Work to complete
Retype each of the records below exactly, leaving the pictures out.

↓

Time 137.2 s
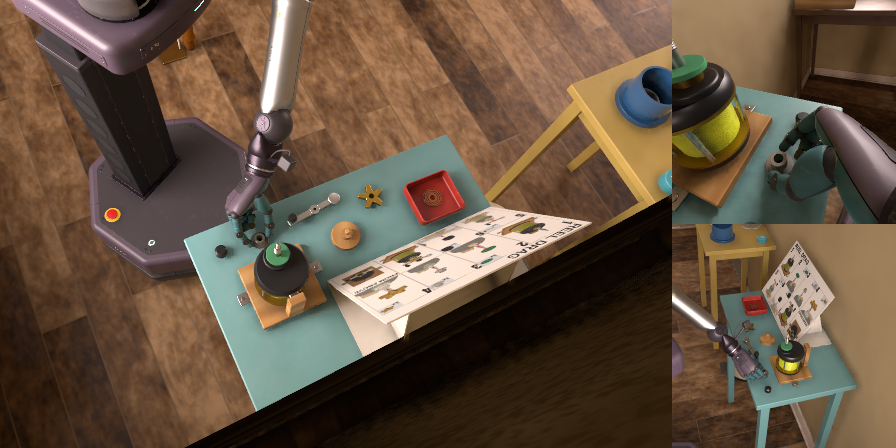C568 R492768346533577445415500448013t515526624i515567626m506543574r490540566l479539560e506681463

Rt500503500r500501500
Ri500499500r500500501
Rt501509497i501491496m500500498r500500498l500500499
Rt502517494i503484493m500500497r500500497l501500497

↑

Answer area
Time 137.2 s
C568 R492768346533577445415500448013t515526624i515567626m506543574r490540566l479539560e506681463

Rt500503500r500501500
Ri500499500r500500501
Rt501509497i501491496m500500498r500500498l500500499
Rt502517494i503484493m500500497r500500497l501500497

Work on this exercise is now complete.